Хороший такой сон, Миша целый день ходил под впечатлением приснившегося. Савелию рассказал. Савелий пришивал пуговицы к Мишиной гимнастерке.
— Вещий, — говорит, — сон! Скучает по тебе мамаша-то, думу думает. Не робей, Мишутка, бог вымочит, бог и высушит!
В эти же дни к Ольге Петровне пришел пожилой, с седыми усами боец, принес сундучок, жестью по уголкам обитый, и ключ к этому сундучку.
— Вот, говорит, сколько времени вожу — это нашего командира, значит, Григория-то Ивановича. Хорошо еще, что уцелело. У него ведь как: завелась рубашка — беспременно кому ни на есть отдаст, о себе-то не думает. Так я ему нарочно и не напоминал. Ну, а теперь, поскольку сестрица у него объявилась, думаю, отнесу, а то не ровен час — угораздит пуля, и останется у меня грех на душе, что с чужим добром вовремя не распорядился.
Поблагодарила Ольга Петровна, а боец говорит:
— Нет, уж ты проверь, все ли цело. Тут у меня и реестр приложен.
3
Машенька Ульрих это затеяла, она все и организовала. Она доказывала мужу:
— Неизвестно, будет ли в дальнейшем хоть один день передышки. Мы же взяли за правило ничего не откладывать. Завтра и устроим вечеринку, отпразднуем свадьбу Ольги Петровны с Григорием Ивановичем. Как раз паек выдали и деньги пришли. Я уже и с квартирными хозяевами согласовала — все забываю их фамилию… ах да! — с Голубятниковыми! Правда, симпатичное семейство? И даже интеллигентные такие, а муж их дочери — это, значит, зять, что ли? — играет на пианино, тоже очень кстати.
Ульриху понравилась эта мысль. Можно же когда-нибудь сесть, как людям, за стол, поговорить, попеть, музыку послушать…
— Сервировку беру на себя, — продолжала Машенька.
Она была мастерица по части кулинарии, и ей хотелось блеснуть своими талантами.
Стали обсуждать подробности, как все устроить. Машенька взяла карандаш.
— Составим список, кого пригласить, — сказала она. — Их двое, мы, Няга… — вот уже пять, затем все Голубятниковы… этот пианист с супругой — это уже девять… затем… Кто еще? Командир взвода пулеметного эскадрона… он еще поет хорошо… Вспомнила! Дубчак! Ну, потом папаша Просвирин, Слива… Это сколько уже получается? И конечно, наш военком Михаил Максимович Жестоканов…
Всего набралось восемнадцать приглашенных. В основном были все военные. Машенька Ульрих где-то разнюхала, что в Ананьеве есть девушка, которая очень нравится Няге. Девушку звали Катя. Она была чуточку по-провинциальному жеманна, но зато обладала роскошной косой и щедрым румянцем и вообще очень была мила. Машенька уверяла, что прямо-таки влюбилась в нее, и, конечно, пригласила ее на вечеринку.
От Котовского и Ольги Петровны все держали в секрете.

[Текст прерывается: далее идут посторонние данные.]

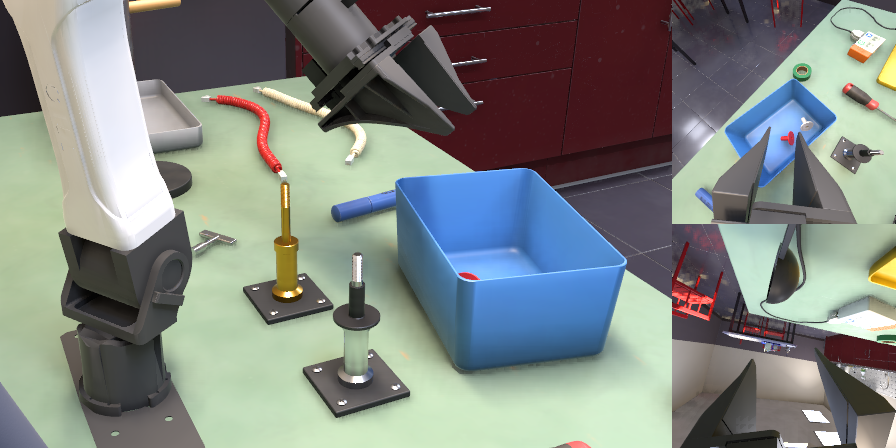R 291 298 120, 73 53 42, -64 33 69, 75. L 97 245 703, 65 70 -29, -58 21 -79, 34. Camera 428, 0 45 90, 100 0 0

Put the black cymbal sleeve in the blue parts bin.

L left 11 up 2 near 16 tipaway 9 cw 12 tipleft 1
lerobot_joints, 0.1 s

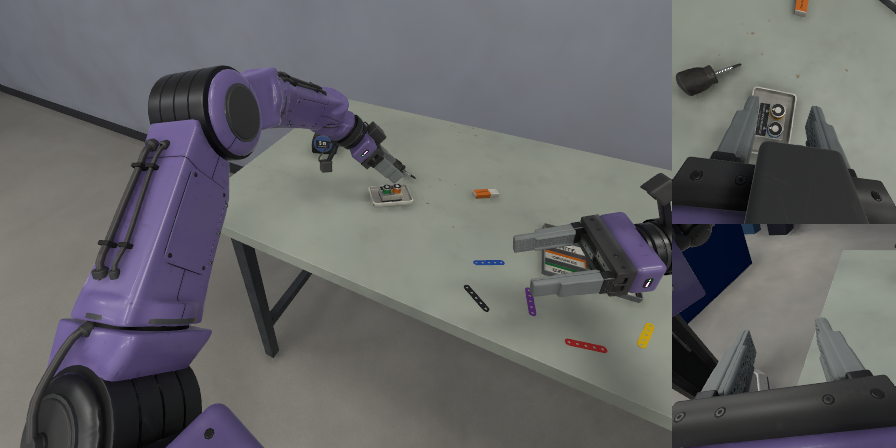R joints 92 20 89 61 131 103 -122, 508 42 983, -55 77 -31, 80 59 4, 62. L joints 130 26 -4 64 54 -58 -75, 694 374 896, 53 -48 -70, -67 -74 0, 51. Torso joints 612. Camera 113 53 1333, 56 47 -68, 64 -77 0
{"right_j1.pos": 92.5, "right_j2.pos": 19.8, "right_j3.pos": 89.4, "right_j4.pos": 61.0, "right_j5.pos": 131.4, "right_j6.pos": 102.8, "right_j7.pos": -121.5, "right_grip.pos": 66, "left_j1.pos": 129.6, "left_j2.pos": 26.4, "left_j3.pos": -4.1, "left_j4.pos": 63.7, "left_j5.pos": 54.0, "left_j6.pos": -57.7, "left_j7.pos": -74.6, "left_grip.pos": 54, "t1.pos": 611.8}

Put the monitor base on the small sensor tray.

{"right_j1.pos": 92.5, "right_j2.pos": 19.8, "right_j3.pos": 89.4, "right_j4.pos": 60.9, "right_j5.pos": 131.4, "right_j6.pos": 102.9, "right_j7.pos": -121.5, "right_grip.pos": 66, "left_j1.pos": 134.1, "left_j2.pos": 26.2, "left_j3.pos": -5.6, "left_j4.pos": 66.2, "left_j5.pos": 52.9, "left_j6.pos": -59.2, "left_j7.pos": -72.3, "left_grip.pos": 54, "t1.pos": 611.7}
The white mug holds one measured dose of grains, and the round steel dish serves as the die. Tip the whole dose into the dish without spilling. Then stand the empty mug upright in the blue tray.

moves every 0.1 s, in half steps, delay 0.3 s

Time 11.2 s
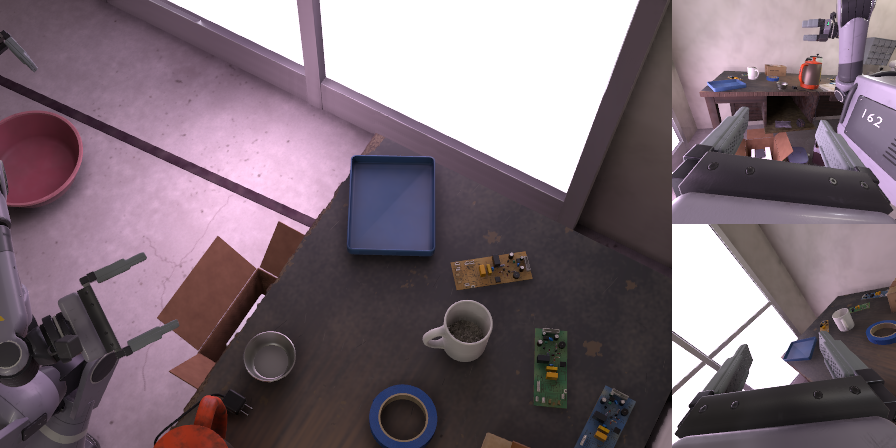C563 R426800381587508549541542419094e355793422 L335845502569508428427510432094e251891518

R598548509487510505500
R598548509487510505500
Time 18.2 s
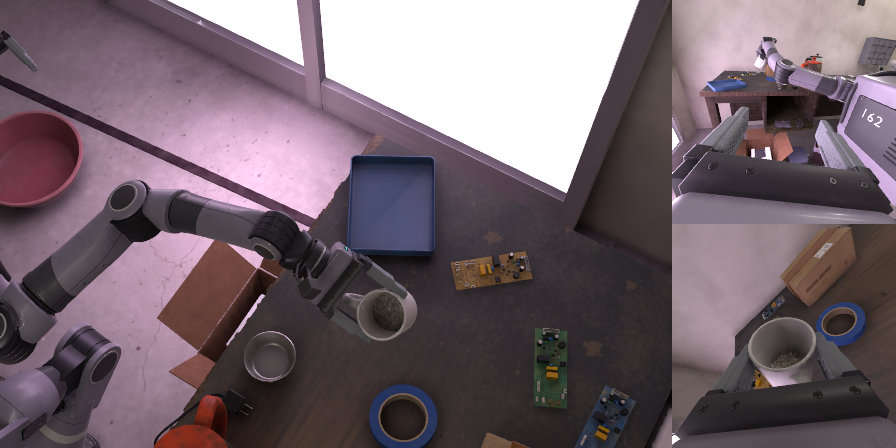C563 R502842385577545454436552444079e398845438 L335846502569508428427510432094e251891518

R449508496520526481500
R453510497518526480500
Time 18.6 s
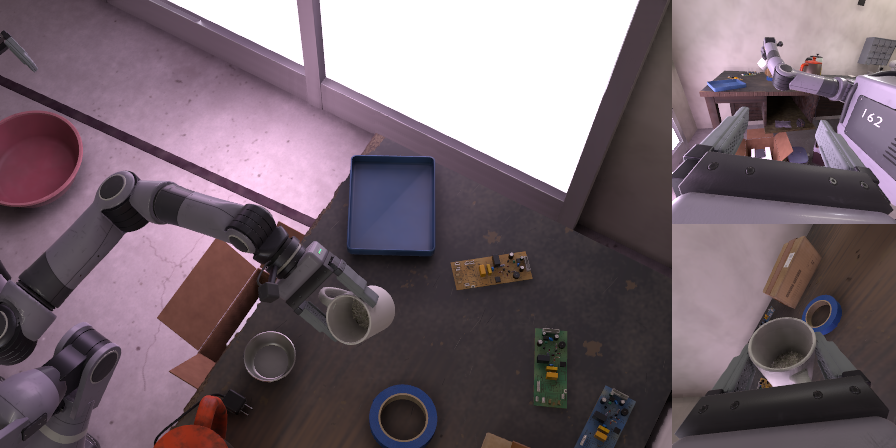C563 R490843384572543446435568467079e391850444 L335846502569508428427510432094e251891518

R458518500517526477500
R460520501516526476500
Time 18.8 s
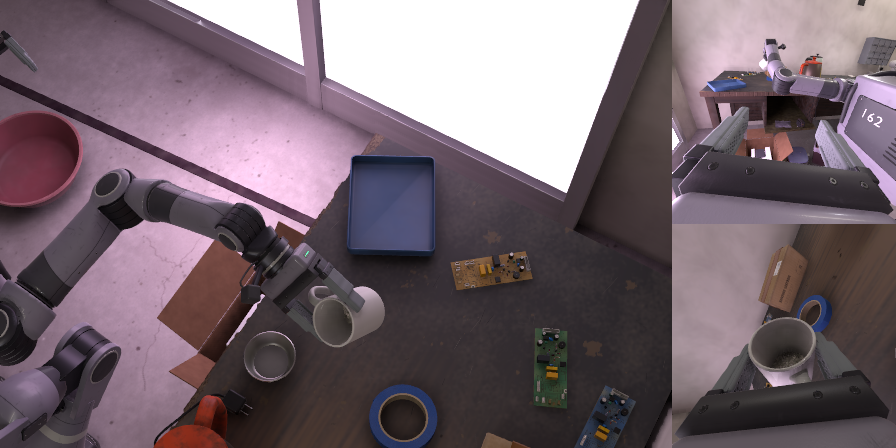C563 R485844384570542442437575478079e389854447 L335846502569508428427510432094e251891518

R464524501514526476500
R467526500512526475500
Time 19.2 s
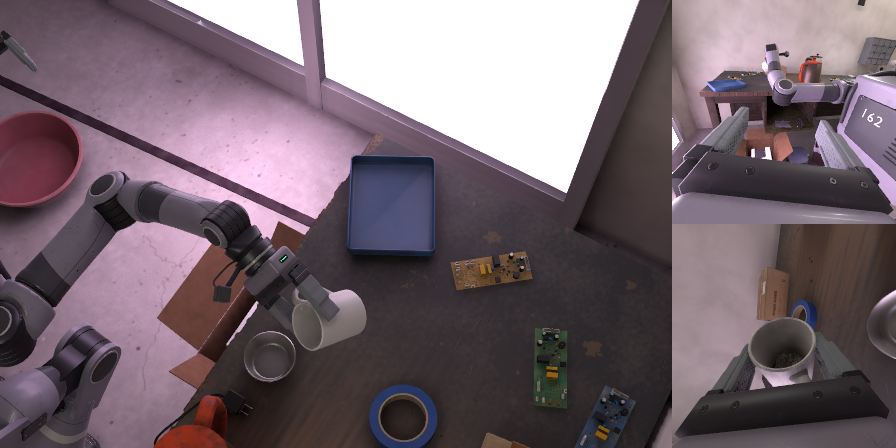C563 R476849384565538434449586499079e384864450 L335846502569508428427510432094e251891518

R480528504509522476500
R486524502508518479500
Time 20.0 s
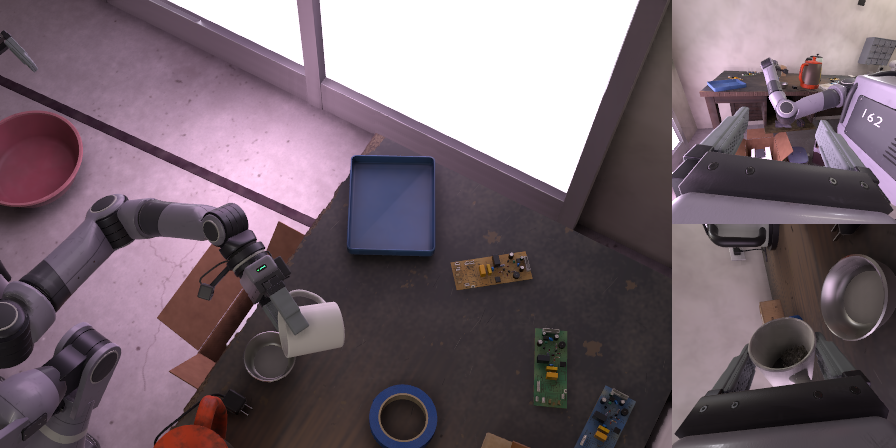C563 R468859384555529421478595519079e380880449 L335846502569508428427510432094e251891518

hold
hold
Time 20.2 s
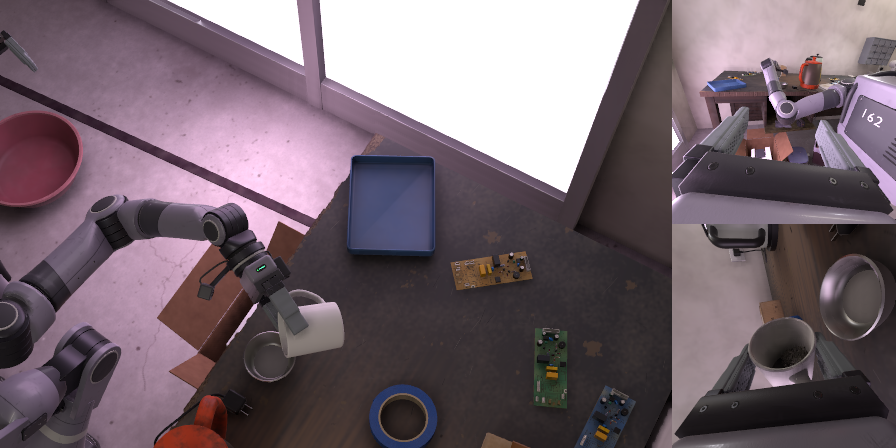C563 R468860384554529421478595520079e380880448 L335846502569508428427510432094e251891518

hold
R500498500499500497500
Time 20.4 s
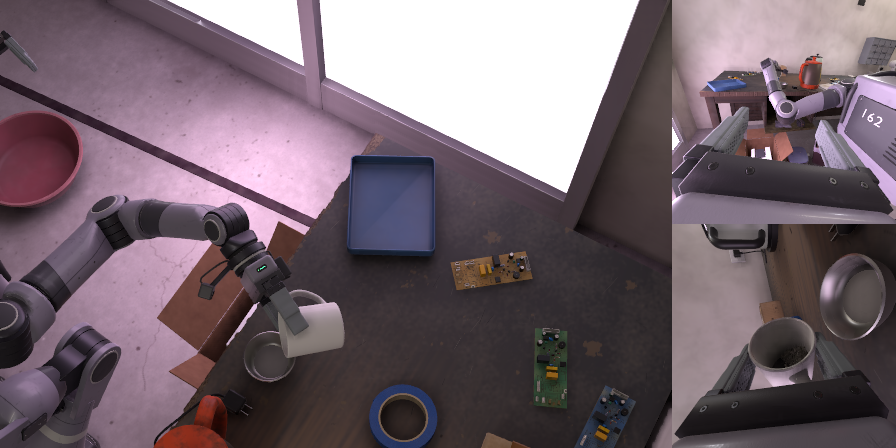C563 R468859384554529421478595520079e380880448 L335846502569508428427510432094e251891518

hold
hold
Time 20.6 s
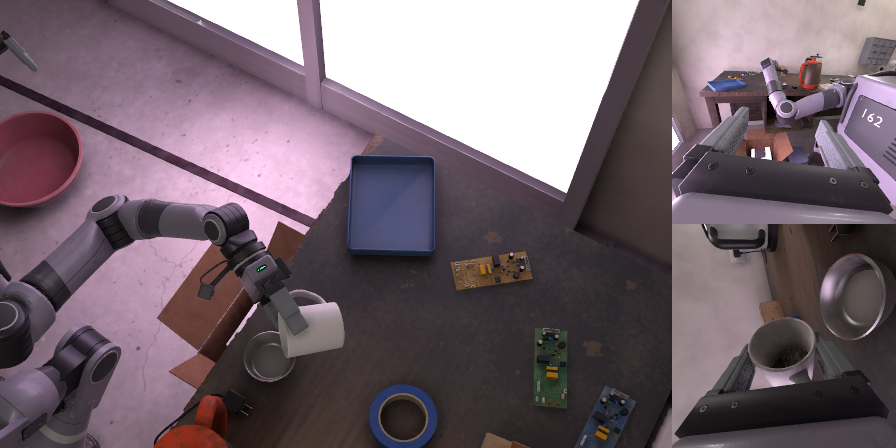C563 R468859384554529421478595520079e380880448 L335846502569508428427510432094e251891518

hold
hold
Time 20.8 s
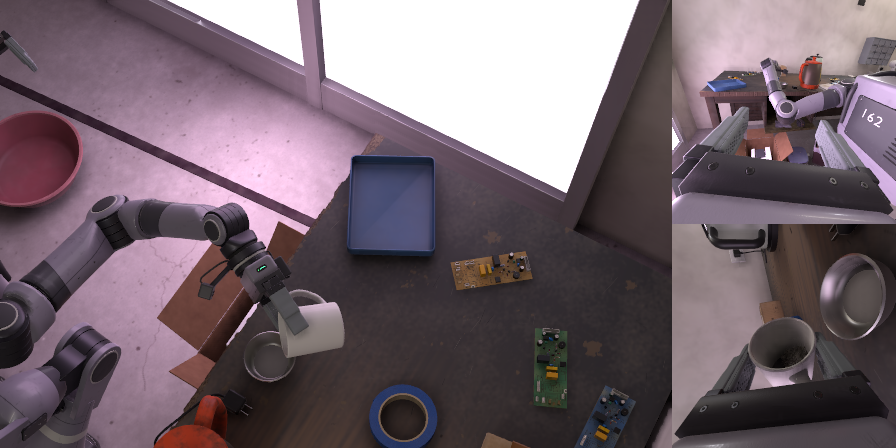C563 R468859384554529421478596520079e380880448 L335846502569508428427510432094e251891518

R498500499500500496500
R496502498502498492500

В этот вечер Ольга Петровна занята была изготовлением для госпиталя простынь и белья из добытых полотняных сахарных мешков. Вдруг прибежал ординарец:
— Послали за вами. Ульрих просил.
Ольга Петровна решила, что кто-то заболел. И так, как была, в вязаной верблюжьей кофте и ситцевом платье, помчалась на вызов.
Каково же было ее радостное смущение, когда она застала там в полном сборе всех друзей и ей объявили, что предстоит товарищеский ужин.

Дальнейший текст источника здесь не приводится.